Microsoft pushed back on Nvidia's recommendation, revealing that the new server racks would prevent Microsoft from easily switching between Nvidia's AI GPUs and competing offerings such as AMD's MI300X GPUs. Nvidia eventually backed down and allowed Microsoft to design its own custom server racks for its B200 AI GPUs, but this probably isn't the last such disagreement we'll see between the two megacorps.

Such controversy is a sign of how big and valuable Nvidia has become in just a year's time. Nvidia became the most valuable company (briefly) earlier this week, and that title is likely to change hands several times in the coming months. Server racks aren't the only area Nvidia wants to control, as the tech giant also controls how much GPU inventory is allocated to each customer to keep up with demand, and it also controls its software and networking systems. AI is using its dominant position in the space to push forward. To maintain its position as the market leader.

Nvidia is benefiting in a big way from the AI ​​boom, which started when ChatGPT exploded in popularity a year and a half ago. Over the same period, Nvidia's AI-focused GPUs have become the GPU manufacturer's most in-demand and top-grossing products, leading to incredible financial success. Stock prices for Nvidia have risen and are currently eight times higher than early 2023, and 2.5 times higher than early 2024.

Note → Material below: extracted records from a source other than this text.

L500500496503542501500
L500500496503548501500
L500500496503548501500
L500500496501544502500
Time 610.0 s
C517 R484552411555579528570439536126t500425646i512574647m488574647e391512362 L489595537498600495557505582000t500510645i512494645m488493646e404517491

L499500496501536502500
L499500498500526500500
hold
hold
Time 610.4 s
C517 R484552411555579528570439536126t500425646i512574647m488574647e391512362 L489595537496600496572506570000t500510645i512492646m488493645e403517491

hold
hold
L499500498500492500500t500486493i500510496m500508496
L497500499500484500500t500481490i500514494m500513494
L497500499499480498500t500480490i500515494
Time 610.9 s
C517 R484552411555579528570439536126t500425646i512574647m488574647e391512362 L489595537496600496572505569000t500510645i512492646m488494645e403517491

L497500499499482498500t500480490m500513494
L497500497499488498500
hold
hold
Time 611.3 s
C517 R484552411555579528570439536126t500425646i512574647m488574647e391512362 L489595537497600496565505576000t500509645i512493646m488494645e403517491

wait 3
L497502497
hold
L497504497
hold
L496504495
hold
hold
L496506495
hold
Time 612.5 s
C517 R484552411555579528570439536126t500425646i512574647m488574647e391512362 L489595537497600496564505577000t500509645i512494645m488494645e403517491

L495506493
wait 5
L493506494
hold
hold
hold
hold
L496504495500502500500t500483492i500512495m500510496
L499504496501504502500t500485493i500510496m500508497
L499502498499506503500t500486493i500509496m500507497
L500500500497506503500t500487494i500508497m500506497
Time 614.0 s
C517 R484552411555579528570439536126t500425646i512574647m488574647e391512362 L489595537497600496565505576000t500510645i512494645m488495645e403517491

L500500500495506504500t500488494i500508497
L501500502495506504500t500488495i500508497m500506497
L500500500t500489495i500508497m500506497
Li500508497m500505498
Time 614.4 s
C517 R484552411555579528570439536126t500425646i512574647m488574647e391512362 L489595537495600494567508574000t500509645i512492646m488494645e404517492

Nvidia continues to use all that extra revenue to great effect. Its latest AI GPU, the Blackwell B200, will be the world's fastest graphics processing unit for AI workloads. A “single” GB200 Superchip delivers up to 20 petaflops of compute performance (for a wasteful FP8) and is theoretically five times faster than its H200 predecessor. Of course the GB200 is actually two B200 GPUs plus a Grace CPU on a big daughterboard, and the B200 uses two big dies connected together for good measure. The 'regular' B200 GPU, on the other hand, only offers up to 9 petaflops of FP4 (with it), but that's a huge number crunching capability nonetheless. It also provides up to 2.25 petaflops of dense compute for FP16/BF16, used in AI training workloads.

As of June 20, 2024, Nvidia stock closed at $126.57, down slightly from its high of $140.76. We'll have to see what happens once mass deliveries of the Blackwell B200 begin. Meanwhile, Nvidia continues to be at the forefront of AI.